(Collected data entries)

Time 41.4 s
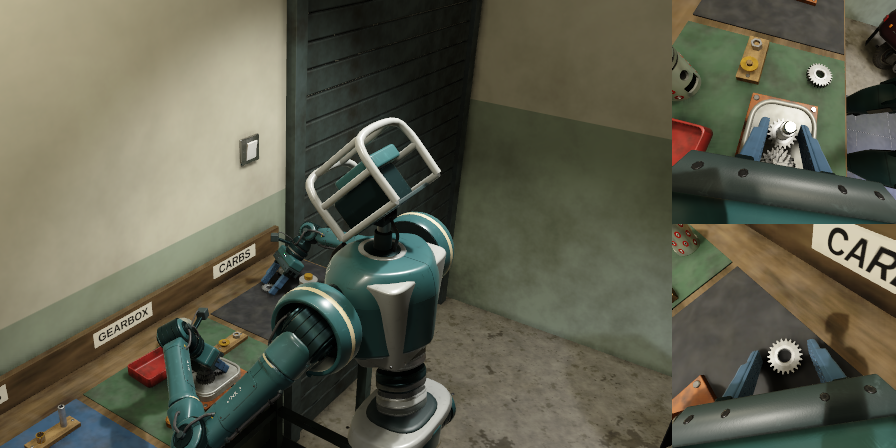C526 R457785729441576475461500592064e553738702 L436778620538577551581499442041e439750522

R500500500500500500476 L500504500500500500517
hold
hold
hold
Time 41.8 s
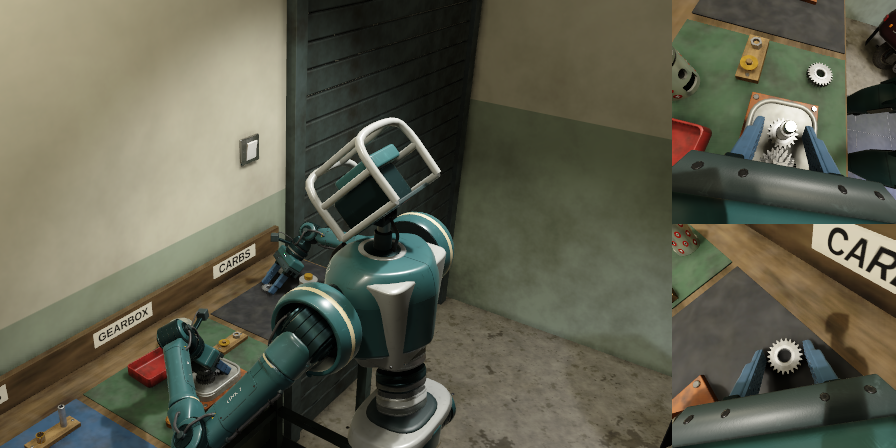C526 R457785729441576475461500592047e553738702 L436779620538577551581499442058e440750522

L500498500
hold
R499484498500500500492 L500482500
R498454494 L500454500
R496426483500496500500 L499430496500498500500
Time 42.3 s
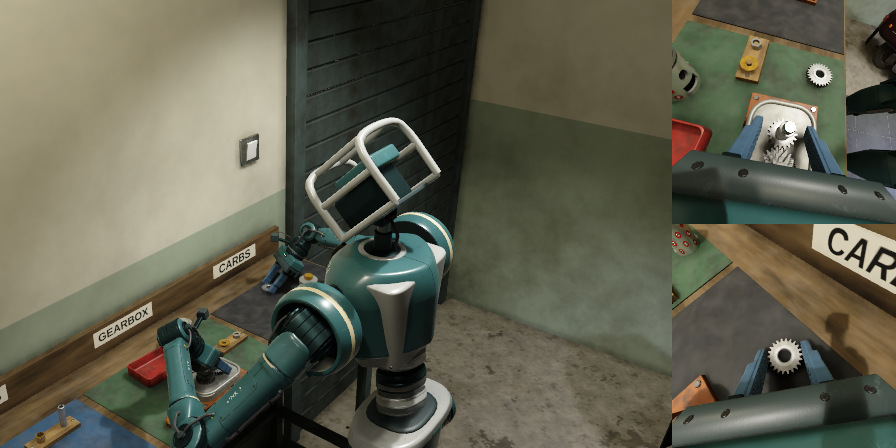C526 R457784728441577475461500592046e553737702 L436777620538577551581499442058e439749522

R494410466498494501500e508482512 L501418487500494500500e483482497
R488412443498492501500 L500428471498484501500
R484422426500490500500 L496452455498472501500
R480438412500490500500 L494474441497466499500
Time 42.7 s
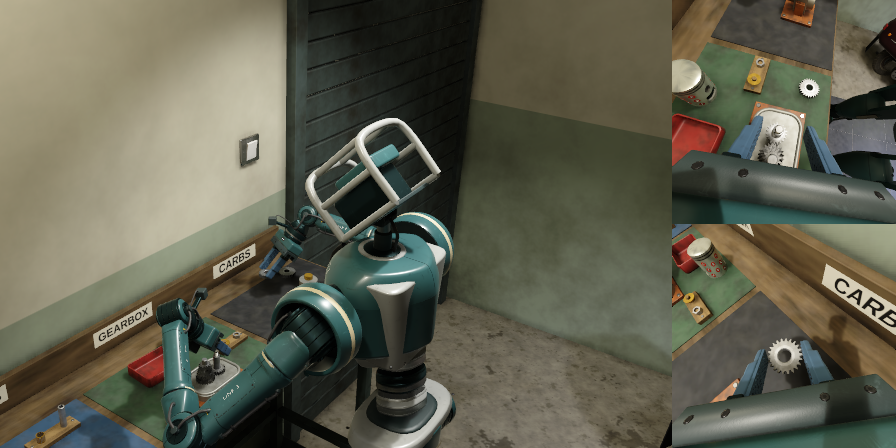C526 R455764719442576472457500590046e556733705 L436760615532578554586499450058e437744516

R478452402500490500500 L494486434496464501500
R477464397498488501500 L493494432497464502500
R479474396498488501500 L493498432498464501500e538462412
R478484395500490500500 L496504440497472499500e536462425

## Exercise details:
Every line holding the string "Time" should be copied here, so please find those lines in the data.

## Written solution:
Time 41.4 s
Time 41.8 s
Time 42.3 s
Time 42.7 s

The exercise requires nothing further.